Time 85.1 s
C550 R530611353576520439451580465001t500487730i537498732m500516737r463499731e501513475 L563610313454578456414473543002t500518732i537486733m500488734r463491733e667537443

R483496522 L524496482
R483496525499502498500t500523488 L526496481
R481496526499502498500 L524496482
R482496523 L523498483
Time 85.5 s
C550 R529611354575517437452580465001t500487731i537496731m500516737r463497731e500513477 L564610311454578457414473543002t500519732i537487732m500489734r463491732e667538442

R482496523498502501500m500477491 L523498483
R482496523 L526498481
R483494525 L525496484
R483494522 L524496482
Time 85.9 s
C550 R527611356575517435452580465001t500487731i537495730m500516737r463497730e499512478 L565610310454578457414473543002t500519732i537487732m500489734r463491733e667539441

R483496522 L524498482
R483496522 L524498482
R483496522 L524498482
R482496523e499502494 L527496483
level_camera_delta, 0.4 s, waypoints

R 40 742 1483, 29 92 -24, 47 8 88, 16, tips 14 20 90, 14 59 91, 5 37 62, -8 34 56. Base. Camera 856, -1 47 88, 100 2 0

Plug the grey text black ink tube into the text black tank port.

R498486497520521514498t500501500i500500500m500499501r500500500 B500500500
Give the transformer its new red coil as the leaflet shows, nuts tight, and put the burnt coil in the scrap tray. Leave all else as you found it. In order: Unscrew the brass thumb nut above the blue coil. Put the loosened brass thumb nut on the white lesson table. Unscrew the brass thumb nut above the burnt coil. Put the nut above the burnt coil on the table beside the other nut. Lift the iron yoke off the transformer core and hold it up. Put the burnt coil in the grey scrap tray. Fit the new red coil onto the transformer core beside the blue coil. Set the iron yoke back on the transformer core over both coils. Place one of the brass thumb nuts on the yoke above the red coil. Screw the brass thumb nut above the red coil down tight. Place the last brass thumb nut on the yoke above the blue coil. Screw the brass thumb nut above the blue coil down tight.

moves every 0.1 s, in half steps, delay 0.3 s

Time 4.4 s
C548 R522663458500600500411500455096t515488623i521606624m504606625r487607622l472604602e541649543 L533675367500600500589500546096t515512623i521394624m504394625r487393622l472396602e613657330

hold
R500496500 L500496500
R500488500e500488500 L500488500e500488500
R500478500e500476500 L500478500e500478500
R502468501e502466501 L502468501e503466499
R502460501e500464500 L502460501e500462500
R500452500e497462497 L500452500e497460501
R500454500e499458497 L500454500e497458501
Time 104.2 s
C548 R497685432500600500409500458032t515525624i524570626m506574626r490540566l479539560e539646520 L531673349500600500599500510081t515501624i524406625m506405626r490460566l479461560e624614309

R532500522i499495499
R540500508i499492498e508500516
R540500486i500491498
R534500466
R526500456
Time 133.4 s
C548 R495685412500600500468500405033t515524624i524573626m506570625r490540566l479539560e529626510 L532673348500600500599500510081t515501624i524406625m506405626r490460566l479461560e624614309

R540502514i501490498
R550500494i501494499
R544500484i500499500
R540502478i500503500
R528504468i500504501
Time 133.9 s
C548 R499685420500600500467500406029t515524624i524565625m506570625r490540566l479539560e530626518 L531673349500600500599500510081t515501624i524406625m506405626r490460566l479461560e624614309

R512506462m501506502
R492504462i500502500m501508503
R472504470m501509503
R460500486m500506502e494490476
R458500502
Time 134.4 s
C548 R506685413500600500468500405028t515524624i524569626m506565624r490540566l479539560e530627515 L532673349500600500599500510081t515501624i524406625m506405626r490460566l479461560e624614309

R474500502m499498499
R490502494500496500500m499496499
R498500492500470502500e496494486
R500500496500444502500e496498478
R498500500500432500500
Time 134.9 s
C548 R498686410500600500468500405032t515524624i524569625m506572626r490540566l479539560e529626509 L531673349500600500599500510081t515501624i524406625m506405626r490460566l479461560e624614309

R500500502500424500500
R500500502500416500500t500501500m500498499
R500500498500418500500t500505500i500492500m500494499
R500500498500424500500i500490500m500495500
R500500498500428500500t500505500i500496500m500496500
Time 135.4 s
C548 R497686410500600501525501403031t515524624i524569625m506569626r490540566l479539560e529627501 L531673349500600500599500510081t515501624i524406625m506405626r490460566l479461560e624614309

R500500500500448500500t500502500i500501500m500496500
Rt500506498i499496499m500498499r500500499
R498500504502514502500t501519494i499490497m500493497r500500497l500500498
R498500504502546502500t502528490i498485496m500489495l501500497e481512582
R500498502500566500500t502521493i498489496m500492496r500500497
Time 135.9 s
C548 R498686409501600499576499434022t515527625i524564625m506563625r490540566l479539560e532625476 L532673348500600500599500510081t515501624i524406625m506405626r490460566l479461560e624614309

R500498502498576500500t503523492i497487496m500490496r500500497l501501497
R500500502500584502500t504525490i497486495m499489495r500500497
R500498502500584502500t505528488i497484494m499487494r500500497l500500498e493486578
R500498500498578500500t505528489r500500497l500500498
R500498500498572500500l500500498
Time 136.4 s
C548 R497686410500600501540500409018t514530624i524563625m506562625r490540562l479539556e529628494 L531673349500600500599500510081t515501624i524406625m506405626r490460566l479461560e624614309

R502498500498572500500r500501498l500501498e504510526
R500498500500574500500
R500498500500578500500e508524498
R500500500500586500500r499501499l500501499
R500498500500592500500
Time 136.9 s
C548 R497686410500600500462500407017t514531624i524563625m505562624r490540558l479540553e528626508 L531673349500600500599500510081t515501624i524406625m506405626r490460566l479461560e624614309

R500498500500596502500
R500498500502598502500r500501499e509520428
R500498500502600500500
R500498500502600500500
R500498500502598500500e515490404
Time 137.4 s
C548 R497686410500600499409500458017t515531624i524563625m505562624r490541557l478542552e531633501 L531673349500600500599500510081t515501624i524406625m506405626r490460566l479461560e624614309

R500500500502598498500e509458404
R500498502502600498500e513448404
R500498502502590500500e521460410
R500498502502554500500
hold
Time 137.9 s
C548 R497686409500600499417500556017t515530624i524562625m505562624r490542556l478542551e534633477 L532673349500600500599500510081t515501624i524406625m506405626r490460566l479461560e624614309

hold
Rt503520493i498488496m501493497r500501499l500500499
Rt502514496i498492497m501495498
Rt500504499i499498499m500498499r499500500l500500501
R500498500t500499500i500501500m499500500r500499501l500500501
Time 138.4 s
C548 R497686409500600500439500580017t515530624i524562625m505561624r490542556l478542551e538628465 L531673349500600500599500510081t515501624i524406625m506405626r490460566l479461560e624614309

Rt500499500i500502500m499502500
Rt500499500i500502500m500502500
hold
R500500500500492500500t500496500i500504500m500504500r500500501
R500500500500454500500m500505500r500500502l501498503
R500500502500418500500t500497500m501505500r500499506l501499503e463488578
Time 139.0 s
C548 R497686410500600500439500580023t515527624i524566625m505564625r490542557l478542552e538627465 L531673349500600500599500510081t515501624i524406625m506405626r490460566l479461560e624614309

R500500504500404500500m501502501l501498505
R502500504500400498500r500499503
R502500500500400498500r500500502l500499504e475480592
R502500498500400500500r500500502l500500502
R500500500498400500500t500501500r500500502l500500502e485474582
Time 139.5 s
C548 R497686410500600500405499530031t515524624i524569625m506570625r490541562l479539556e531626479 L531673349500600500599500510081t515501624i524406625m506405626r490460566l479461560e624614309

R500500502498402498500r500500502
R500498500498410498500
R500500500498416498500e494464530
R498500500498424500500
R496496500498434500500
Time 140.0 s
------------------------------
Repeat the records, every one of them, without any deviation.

Time 85.1 s
C550 R530611353576520439451580465001t500487730i537498732m500516737r463499731e501513475 L563610313454578456414473543002t500518732i537486733m500488734r463491733e667537443

R483496522 L524496482
R483496525499502498500t500523488 L526496481
R481496526499502498500 L524496482
R482496523 L523498483
Time 85.5 s
C550 R529611354575517437452580465001t500487731i537496731m500516737r463497731e500513477 L564610311454578457414473543002t500519732i537487732m500489734r463491732e667538442

R482496523498502501500m500477491 L523498483
R482496523 L526498481
R483494525 L525496484
R483494522 L524496482
Time 85.9 s
C550 R527611356575517435452580465001t500487731i537495730m500516737r463497730e499512478 L565610310454578457414473543002t500519732i537487732m500489734r463491733e667539441

R483496522 L524498482
R483496522 L524498482
R483496522 L524498482
R482496523e499502494 L527496483
level_camera_delta, 0.4 s, waypoints

R 40 742 1483, 29 92 -24, 47 8 88, 16, tips 14 20 90, 14 59 91, 5 37 62, -8 34 56. Base. Camera 856, -1 47 88, 100 2 0

Plug the grey text black ink tube into the text black tank port.

R498486497520521514498t500501500i500500500m500499501r500500500 B500500500
Give the transformer its new red coil as the leaflet shows, nuts tight, and put the burnt coil in the scrap tray. Leave all else as you found it. In order: Unscrew the brass thumb nut above the blue coil. Put the loosened brass thumb nut on the white lesson table. Unscrew the brass thumb nut above the burnt coil. Put the nut above the burnt coil on the table beside the other nut. Lift the iron yoke off the transformer core and hold it up. Put the burnt coil in the grey scrap tray. Fit the new red coil onto the transformer core beside the blue coil. Set the iron yoke back on the transformer core over both coils. Place one of the brass thumb nuts on the yoke above the red coil. Screw the brass thumb nut above the red coil down tight. Place the last brass thumb nut on the yoke above the blue coil. Screw the brass thumb nut above the blue coil down tight.

moves every 0.1 s, in half steps, delay 0.3 s

Time 4.4 s
C548 R522663458500600500411500455096t515488623i521606624m504606625r487607622l472604602e541649543 L533675367500600500589500546096t515512623i521394624m504394625r487393622l472396602e613657330

hold
R500496500 L500496500
R500488500e500488500 L500488500e500488500
R500478500e500476500 L500478500e500478500
R502468501e502466501 L502468501e503466499
R502460501e500464500 L502460501e500462500
R500452500e497462497 L500452500e497460501
R500454500e499458497 L500454500e497458501
Time 104.2 s
C548 R497685432500600500409500458032t515525624i524570626m506574626r490540566l479539560e539646520 L531673349500600500599500510081t515501624i524406625m506405626r490460566l479461560e624614309

R532500522i499495499
R540500508i499492498e508500516
R540500486i500491498
R534500466
R526500456
Time 133.4 s
C548 R495685412500600500468500405033t515524624i524573626m506570625r490540566l479539560e529626510 L532673348500600500599500510081t515501624i524406625m506405626r490460566l479461560e624614309

R540502514i501490498
R550500494i501494499
R544500484i500499500
R540502478i500503500
R528504468i500504501
Time 133.9 s
C548 R499685420500600500467500406029t515524624i524565625m506570625r490540566l479539560e530626518 L531673349500600500599500510081t515501624i524406625m506405626r490460566l479461560e624614309

R512506462m501506502
R492504462i500502500m501508503
R472504470m501509503
R460500486m500506502e494490476
R458500502
Time 134.4 s
C548 R506685413500600500468500405028t515524624i524569626m506565624r490540566l479539560e530627515 L532673349500600500599500510081t515501624i524406625m506405626r490460566l479461560e624614309

R474500502m499498499
R490502494500496500500m499496499
R498500492500470502500e496494486
R500500496500444502500e496498478
R498500500500432500500
Time 134.9 s
C548 R498686410500600500468500405032t515524624i524569625m506572626r490540566l479539560e529626509 L531673349500600500599500510081t515501624i524406625m506405626r490460566l479461560e624614309

R500500502500424500500
R500500502500416500500t500501500m500498499
R500500498500418500500t500505500i500492500m500494499
R500500498500424500500i500490500m500495500
R500500498500428500500t500505500i500496500m500496500
Time 135.4 s
C548 R497686410500600501525501403031t515524624i524569625m506569626r490540566l479539560e529627501 L531673349500600500599500510081t515501624i524406625m506405626r490460566l479461560e624614309

R500500500500448500500t500502500i500501500m500496500
Rt500506498i499496499m500498499r500500499
R498500504502514502500t501519494i499490497m500493497r500500497l500500498
R498500504502546502500t502528490i498485496m500489495l501500497e481512582
R500498502500566500500t502521493i498489496m500492496r500500497
Time 135.9 s
C548 R498686409501600499576499434022t515527625i524564625m506563625r490540566l479539560e532625476 L532673348500600500599500510081t515501624i524406625m506405626r490460566l479461560e624614309

R500498502498576500500t503523492i497487496m500490496r500500497l501501497
R500500502500584502500t504525490i497486495m499489495r500500497
R500498502500584502500t505528488i497484494m499487494r500500497l500500498e493486578
R500498500498578500500t505528489r500500497l500500498
R500498500498572500500l500500498
Time 136.4 s
C548 R497686410500600501540500409018t514530624i524563625m506562625r490540562l479539556e529628494 L531673349500600500599500510081t515501624i524406625m506405626r490460566l479461560e624614309

R502498500498572500500r500501498l500501498e504510526
R500498500500574500500
R500498500500578500500e508524498
R500500500500586500500r499501499l500501499
R500498500500592500500
Time 136.9 s
C548 R497686410500600500462500407017t514531624i524563625m505562624r490540558l479540553e528626508 L531673349500600500599500510081t515501624i524406625m506405626r490460566l479461560e624614309

R500498500500596502500
R500498500502598502500r500501499e509520428
R500498500502600500500
R500498500502600500500
R500498500502598500500e515490404
Time 137.4 s
C548 R497686410500600499409500458017t515531624i524563625m505562624r490541557l478542552e531633501 L531673349500600500599500510081t515501624i524406625m506405626r490460566l479461560e624614309

R500500500502598498500e509458404
R500498502502600498500e513448404
R500498502502590500500e521460410
R500498502502554500500
hold
Time 137.9 s
C548 R497686409500600499417500556017t515530624i524562625m505562624r490542556l478542551e534633477 L532673349500600500599500510081t515501624i524406625m506405626r490460566l479461560e624614309

hold
Rt503520493i498488496m501493497r500501499l500500499
Rt502514496i498492497m501495498
Rt500504499i499498499m500498499r499500500l500500501
R500498500t500499500i500501500m499500500r500499501l500500501
Time 138.4 s
C548 R497686409500600500439500580017t515530624i524562625m505561624r490542556l478542551e538628465 L531673349500600500599500510081t515501624i524406625m506405626r490460566l479461560e624614309

Rt500499500i500502500m499502500
Rt500499500i500502500m500502500
hold
R500500500500492500500t500496500i500504500m500504500r500500501
R500500500500454500500m500505500r500500502l501498503
R500500502500418500500t500497500m501505500r500499506l501499503e463488578
Time 139.0 s
C548 R497686410500600500439500580023t515527624i524566625m505564625r490542557l478542552e538627465 L531673349500600500599500510081t515501624i524406625m506405626r490460566l479461560e624614309

R500500504500404500500m501502501l501498505
R502500504500400498500r500499503
R502500500500400498500r500500502l500499504e475480592
R502500498500400500500r500500502l500500502
R500500500498400500500t500501500r500500502l500500502e485474582
Time 139.5 s
C548 R497686410500600500405499530031t515524624i524569625m506570625r490541562l479539556e531626479 L531673349500600500599500510081t515501624i524406625m506405626r490460566l479461560e624614309

R500500502498402498500r500500502
R500498500498410498500
R500500500498416498500e494464530
R498500500498424500500
R496496500498434500500
Time 140.0 s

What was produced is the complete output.